Download PDF |     Share     - +    

The objective, Dyke says, is to overlay the corporation’s identity with the notion of having fun. In other words, pulling consumers to the brand, rather than pushing them to buy a particular product. “Through the social media, we’re starting the conversation about what is going to the max,” she says. “The specific events were all about getting your friends together and rolling down a hill in a giant plastic sphere. This is part of a long-term strategy. We’re hoping to do this year after year.”
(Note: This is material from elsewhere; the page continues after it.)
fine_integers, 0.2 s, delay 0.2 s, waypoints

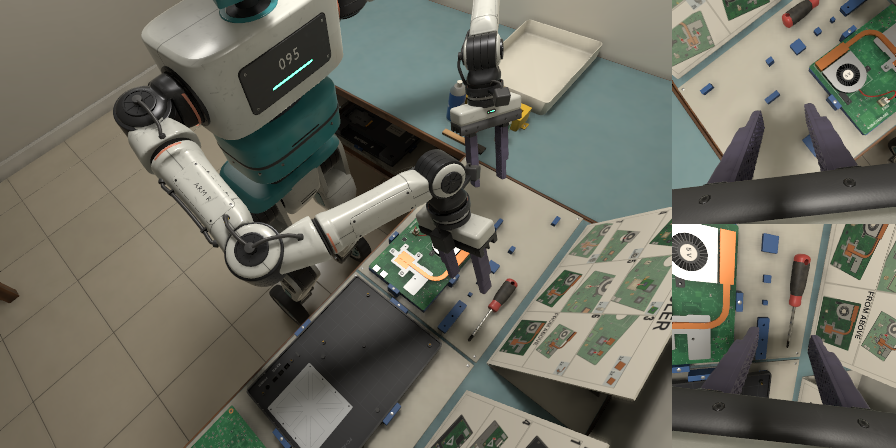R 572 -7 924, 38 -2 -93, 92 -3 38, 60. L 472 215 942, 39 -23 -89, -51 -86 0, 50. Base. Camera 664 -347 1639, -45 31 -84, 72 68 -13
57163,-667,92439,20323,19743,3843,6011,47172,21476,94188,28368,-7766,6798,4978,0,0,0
ALC deployed a similar tactic in its $1.1-million sponsorship of the Charlottetown Canada Games in August. It sent a team from its public affairs department to cover the event as “citizen reporters”. Says Dyke: “They blogged and twittered and took photos to post online. Initially, we thought maybe only our gang at the company would follow all of this. But we wound up with more than 200 followers on Twitter during that two-week period. By the time it was over, we had registered between 5,000 and 6,000 hits on our blog.” It’s too soon to declare unequivocal success, but the overall strategy seems to be gaining traction. For one thing, ALC’s Facebook page shows dozens of sturdy new fans. “You have to remember that this is an audience that doesn’t want to be sold,” Dyke says. “And we’ve learned a few things. You can’t overdose people. You can only put so many tweets out there before you get blocked. We’re trying to start a momentum – a groundswell – and let people catch on and share it with friends.”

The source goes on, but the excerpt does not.